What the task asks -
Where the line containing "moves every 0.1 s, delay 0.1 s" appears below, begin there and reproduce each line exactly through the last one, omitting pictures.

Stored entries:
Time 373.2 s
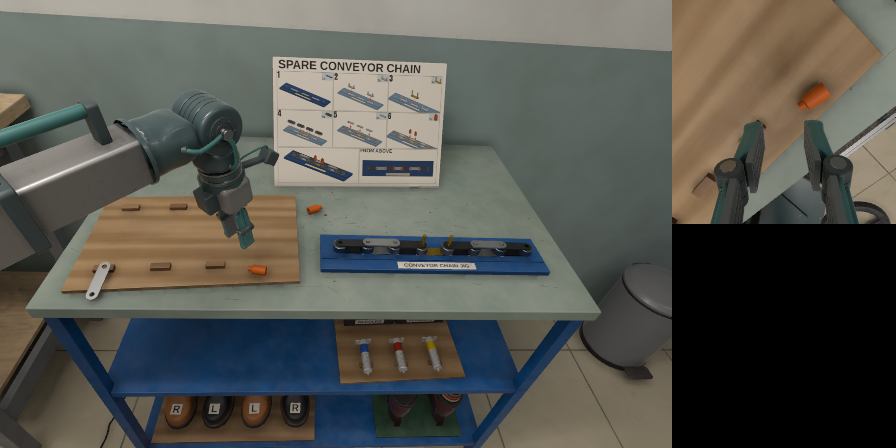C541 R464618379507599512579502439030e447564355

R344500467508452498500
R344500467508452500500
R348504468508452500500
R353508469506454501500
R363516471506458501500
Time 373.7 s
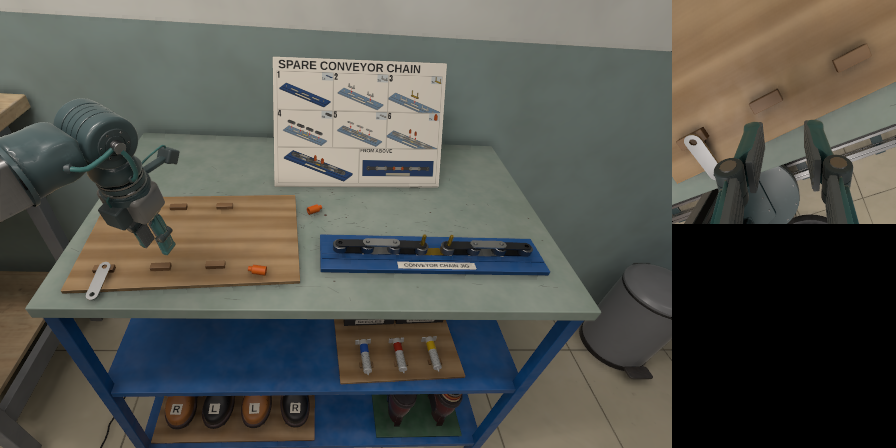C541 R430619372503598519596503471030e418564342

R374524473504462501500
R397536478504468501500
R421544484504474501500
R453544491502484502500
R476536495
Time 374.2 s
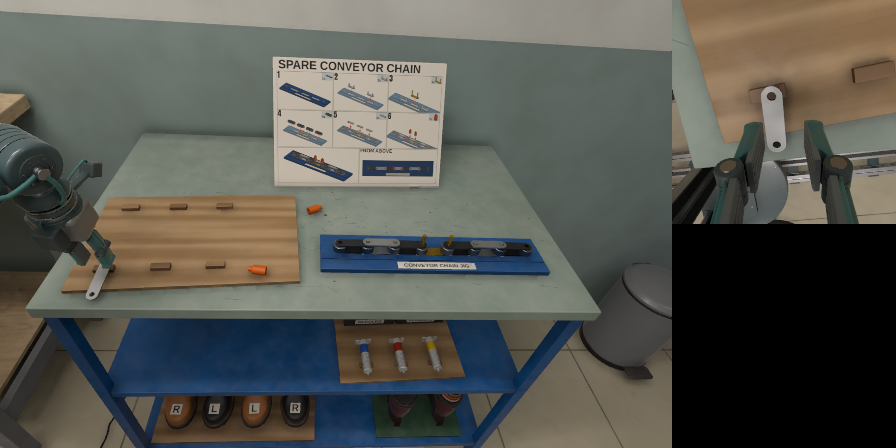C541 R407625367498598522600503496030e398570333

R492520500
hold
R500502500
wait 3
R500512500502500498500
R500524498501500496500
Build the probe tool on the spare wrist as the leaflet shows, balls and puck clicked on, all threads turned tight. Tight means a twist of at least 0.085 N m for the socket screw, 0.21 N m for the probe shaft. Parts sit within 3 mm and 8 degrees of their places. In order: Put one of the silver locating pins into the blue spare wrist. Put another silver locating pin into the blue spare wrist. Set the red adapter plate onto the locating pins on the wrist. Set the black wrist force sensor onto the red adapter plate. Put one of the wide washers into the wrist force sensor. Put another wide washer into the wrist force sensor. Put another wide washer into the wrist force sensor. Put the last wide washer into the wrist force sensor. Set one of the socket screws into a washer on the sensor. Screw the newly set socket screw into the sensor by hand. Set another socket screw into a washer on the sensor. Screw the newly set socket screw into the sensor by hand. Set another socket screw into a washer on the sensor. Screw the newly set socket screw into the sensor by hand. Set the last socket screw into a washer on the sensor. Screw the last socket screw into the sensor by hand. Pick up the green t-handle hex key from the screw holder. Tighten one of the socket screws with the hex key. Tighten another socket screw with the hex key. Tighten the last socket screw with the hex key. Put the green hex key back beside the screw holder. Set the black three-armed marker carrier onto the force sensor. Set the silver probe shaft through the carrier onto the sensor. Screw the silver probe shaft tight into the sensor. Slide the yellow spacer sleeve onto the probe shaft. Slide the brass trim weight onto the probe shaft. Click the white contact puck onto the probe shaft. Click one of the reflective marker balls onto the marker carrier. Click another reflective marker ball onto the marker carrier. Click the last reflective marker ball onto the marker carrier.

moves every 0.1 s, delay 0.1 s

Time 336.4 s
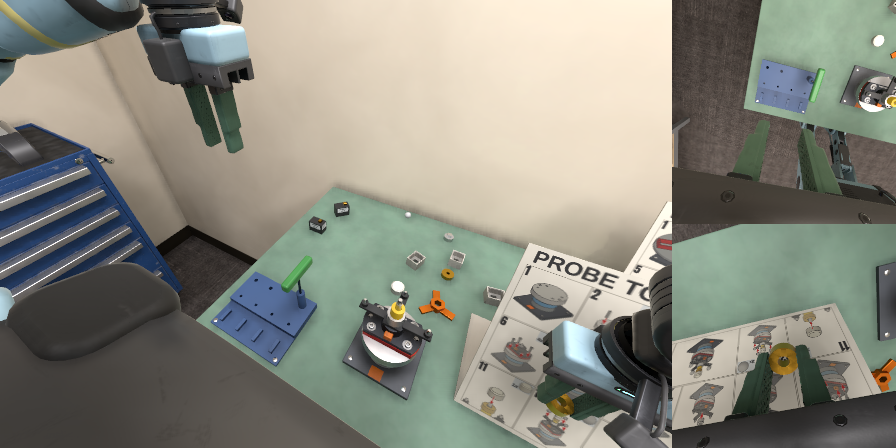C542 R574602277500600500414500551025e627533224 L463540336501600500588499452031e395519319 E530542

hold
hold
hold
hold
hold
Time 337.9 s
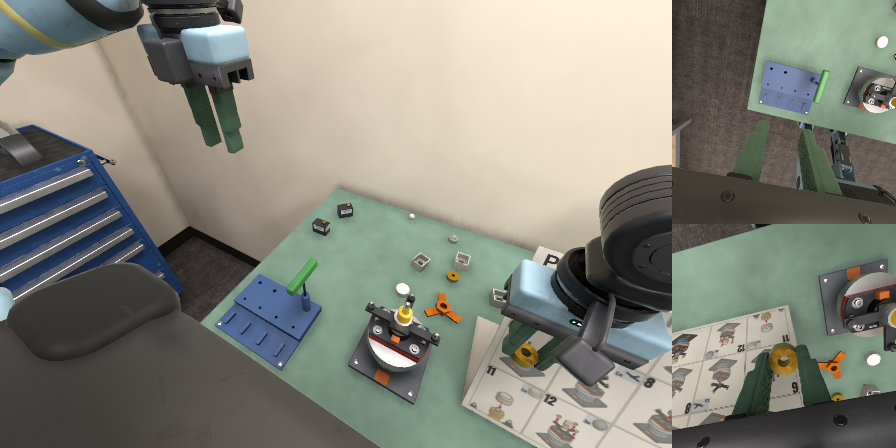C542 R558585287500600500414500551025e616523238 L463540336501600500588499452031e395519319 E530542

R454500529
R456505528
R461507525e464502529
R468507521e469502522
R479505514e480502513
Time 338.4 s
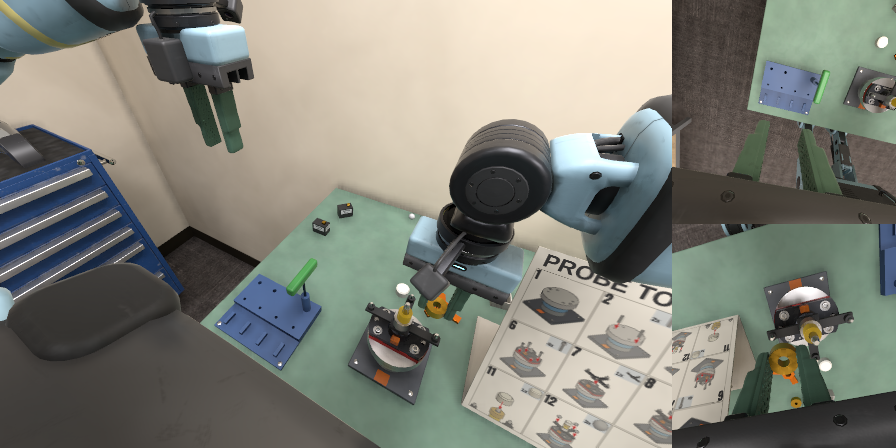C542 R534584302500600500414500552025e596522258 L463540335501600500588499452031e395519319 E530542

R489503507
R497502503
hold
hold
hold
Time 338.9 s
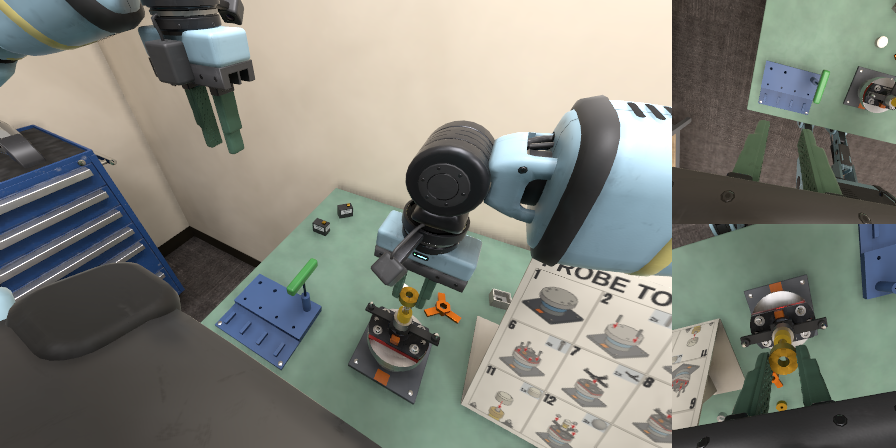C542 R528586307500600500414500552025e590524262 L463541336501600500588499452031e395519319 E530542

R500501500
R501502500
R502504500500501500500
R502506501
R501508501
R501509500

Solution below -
moves every 0.1 s, delay 0.1 s

Time 336.4 s
C542 R574602277500600500414500551025e627533224 L463540336501600500588499452031e395519319 E530542

hold
hold
hold
hold
hold
Time 337.9 s
C542 R558585287500600500414500551025e616523238 L463540336501600500588499452031e395519319 E530542

R454500529
R456505528
R461507525e464502529
R468507521e469502522
R479505514e480502513
Time 338.4 s
C542 R534584302500600500414500552025e596522258 L463540335501600500588499452031e395519319 E530542

R489503507
R497502503
hold
hold
hold
Time 338.9 s
C542 R528586307500600500414500552025e590524262 L463541336501600500588499452031e395519319 E530542

R500501500
R501502500
R502504500500501500500
R502506501
R501508501
R501509500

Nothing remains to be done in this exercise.